Los principales periódicos y agencias de prensa de Estados Unidos, han dedicado miles de palabras y páginas enteras, incluyendo reportajes especiales y análisis a cargo de especialistas, en torno al incidente creado por el arresto, en su casa, de un profesor universitario negro y la torpeza del presidente Obama al hacer un comentario público sobre el caso.
El revuelo es tal que solamente se puede concebir que los Republicanos estén utilizando hábilmente el incidente, para restar fuerza a la campaña ante el público que ha estado haciendo el presidente norteamericano, para ganarle respaldo popular a su propuesta de modernización del sistema de servicios de salud.
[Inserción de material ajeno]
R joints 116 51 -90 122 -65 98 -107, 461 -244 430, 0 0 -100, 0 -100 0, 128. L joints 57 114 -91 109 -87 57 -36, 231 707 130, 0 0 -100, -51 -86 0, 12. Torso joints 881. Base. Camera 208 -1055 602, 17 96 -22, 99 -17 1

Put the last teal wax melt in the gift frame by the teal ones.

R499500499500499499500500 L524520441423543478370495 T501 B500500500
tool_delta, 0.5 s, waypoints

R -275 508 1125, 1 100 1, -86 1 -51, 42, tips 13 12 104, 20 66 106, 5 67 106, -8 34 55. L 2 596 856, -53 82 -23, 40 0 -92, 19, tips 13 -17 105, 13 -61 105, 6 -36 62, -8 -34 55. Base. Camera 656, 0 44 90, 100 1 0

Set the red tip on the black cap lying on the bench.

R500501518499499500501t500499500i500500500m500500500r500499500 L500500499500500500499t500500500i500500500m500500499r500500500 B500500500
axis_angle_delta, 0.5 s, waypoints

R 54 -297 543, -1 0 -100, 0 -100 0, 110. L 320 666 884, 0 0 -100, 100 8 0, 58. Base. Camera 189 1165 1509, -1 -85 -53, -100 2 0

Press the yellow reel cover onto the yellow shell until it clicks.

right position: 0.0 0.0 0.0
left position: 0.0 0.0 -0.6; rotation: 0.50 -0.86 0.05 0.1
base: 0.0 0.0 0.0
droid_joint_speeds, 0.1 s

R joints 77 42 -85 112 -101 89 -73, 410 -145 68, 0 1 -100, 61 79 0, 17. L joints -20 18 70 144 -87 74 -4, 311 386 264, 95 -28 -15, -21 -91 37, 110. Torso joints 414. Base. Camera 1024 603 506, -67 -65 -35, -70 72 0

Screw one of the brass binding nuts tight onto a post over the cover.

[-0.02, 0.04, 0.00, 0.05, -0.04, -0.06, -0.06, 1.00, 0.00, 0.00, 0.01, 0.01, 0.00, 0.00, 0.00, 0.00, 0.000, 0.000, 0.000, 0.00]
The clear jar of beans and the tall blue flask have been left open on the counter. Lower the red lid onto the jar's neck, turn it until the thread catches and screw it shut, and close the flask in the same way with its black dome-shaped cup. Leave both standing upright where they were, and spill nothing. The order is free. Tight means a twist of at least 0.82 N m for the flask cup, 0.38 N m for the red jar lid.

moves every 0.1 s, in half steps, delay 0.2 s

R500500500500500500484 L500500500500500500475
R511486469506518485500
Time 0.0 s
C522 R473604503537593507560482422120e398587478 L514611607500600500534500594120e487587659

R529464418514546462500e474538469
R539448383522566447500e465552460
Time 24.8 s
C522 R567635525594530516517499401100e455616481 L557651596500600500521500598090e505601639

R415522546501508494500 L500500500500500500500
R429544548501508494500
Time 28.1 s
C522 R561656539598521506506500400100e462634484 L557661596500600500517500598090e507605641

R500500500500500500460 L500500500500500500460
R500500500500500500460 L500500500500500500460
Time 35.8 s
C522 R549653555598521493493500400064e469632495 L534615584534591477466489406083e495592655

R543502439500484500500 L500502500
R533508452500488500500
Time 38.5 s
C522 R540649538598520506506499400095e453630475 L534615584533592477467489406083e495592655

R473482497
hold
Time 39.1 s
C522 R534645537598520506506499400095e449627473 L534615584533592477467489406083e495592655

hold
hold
De otra manera no se entiende que toda la opinión pública norteamericana (y de otros países) esté tan atenta de este incidente.
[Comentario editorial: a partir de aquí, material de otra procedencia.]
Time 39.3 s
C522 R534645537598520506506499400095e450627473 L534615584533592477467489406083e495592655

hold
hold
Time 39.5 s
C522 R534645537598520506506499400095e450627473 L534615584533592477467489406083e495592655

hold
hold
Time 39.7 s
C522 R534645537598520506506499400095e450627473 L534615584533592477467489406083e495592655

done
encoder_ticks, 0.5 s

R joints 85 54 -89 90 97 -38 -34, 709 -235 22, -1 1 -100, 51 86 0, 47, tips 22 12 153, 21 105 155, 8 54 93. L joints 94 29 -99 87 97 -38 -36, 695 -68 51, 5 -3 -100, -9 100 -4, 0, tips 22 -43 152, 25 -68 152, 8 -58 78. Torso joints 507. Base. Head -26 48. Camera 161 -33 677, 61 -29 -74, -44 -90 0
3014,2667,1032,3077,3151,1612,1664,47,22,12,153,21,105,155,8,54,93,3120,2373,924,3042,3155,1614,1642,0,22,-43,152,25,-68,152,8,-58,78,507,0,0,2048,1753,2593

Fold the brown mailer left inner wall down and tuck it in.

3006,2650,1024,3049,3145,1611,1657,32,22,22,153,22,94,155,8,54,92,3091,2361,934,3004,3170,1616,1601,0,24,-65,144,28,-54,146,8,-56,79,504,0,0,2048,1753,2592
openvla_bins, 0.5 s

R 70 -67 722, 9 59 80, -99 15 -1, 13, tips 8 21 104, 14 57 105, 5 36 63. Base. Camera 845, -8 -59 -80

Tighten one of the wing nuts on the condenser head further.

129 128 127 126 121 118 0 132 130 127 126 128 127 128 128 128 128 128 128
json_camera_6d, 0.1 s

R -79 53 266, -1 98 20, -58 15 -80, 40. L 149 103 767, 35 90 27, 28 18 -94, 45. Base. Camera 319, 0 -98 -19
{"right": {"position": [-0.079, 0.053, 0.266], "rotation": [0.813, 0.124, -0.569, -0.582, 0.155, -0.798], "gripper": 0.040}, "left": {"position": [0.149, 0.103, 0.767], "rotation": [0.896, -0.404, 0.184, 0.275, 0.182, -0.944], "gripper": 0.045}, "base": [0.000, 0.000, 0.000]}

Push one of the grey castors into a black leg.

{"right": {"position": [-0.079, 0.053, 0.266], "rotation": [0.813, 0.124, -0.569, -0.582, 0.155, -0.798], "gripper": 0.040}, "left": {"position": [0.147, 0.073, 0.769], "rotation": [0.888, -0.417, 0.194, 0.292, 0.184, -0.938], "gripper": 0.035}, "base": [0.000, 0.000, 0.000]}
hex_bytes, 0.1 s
Quizás este asunto sea muy importante para una sociedad como la norteamericana, que considera que sigue teniendo sus materias pendientes en el tema de los afroamericanos, pero se entiende menos de parte de la prensa internacional. A menos que efectivamente las cosas no estén en el mundo tan mal como uno insiste en percibirlas. O, a menos que efectivamente, tal y como se desprende de la reacción del presidente Obama, su elección no ha sido suficiente para vencer viejos prejuicios como aquella de que si un blanco intenta abrir una puerta con un martillo es porque se le quedó la llave adentro, y si es un negro, porque es un asaltante.
Otro caso ocurrido esta semana en Estados Unidos es sin embargo mucho más importante, pero sin duda menos atractivo desde el punto de vista mediático: el arresto de más de 40 personas (rabinos, alcaldes, empresarios), acusados entre otras cosas de pertenecer a una red de sobornos, lavado de dinero y tráfico de órganos humanos. Es mucho más importante porque involucra a varias de las comunidades que constituyen el nervio de la sociedad norteamericana, a saber, blancos, judíos y no judíos, afroamericanos e hispanos.
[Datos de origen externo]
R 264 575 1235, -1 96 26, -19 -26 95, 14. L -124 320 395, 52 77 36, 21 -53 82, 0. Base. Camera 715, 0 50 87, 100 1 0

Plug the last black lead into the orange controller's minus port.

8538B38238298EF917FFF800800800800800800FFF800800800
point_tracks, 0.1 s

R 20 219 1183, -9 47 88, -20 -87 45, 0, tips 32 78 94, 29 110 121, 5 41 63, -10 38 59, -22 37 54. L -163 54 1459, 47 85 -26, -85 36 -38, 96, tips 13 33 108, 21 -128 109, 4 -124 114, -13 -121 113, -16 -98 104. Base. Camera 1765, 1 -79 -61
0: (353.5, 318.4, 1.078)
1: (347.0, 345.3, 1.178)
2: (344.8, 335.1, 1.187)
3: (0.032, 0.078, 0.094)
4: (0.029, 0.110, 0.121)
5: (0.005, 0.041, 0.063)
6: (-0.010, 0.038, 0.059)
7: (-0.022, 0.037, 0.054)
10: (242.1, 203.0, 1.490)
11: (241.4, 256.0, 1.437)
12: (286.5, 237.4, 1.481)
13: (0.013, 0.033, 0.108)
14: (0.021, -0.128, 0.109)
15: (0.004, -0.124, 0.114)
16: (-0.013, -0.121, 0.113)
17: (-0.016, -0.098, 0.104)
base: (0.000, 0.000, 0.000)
Quizás porque la misma afecta a tantos segmentos de la sociedad, la mayoría de la prensa norteamericana le dedica más espacio al incidente con el profesor negro, que desde cualquier ángulo que se mire, es esencialmente un tema de debate y disquisiciones, sin más. En cambio, el golpe dado por el FBI en Nueva Jersey ya hasta le puso final a las carreras de varios políticos jóvenes y prometedores. Sin dejar de mencionar que hasta se produjo el aparente suicidio de uno de los inculpados.
El caso pone de relieve lo que deviene en una norma, no solo en un estado, como se ha pretendido alegar, cuando se menciona a la tradición de corrupción en los estamentos del poder en Nueva Jersey, sino que ha contaminado a toda la nación. En el mismo Connecticut, hasta el gobernador fue a parar con sus huesos en la cárcel, como ha sido el caso de varios alcaldes, acusados de los más variados delitos, porque hay de todo, «como en la viña del Señor».
Se recuerda que el pasado año explotó el famoso escándalo en torno al gobernador de Chicago y su intento de vender, al mejor postor, la curul senatorial que había ocupado el presidente Obama. Entonces se dijo que eso se correspondía con la historia de tradicional corrupción en ese estado. Pero en realidad, si uno se pone a observar, se da cuenta que donde quiera que se mueven intereses e influencias, detrás viene, rauda y veloz, la corrupción. Y lo penoso es que a veces ni siquiera envuelve grandes beneficios personales. En el caso de Nueva jersey, por ejemplo, hubo un alcalde que no tenía ni un mes en el cargo, que aceptó 10 mil dólares, como si eso fuera suficiente para poner en peligro, de muerte, una carrera recién comenzada.
Dinero hay en movimiento, y mucho, pero entre quienes promueven grandes proyectos inmobiliarios u otros, pero en definitiva lo que reparten son migajas y aparecen zoquetes que las aceptan y se desgracian. Es que se trata de un fenómeno de banalización de la corrupción. Llega alguien y comienza a repartir sobres; los presentes a meterse cada uno el que le toca en los bolsillos y «ni visto, ni conocido». A veces ni siquiera se pide, de una vez, nada a cambio; eso viene después, cuando ya quien cogió el sobre se siente comprometido a devolver favores.
Esa es una de las trampas del poder. Como ya lo dijera Lord Acton, «el poder tiende a corromper». No fue un invento suyo, es una simple y muy antigua constatación. En esta lamentable historia hay de todo, porque si bien Ali Babá fue el informante utilizado para demostrar el tipo de corrupción, también aparecieron 40 ó 44 dispuestos a dejarse tentar. Como en la fábula, sin terminar de manera tan trágica, porque solo van a la cárcel, quien mejor parado termina es el Ali Babá de esta historia, a quien seguramente algunas penas le perdonarán por ayudar al FBI.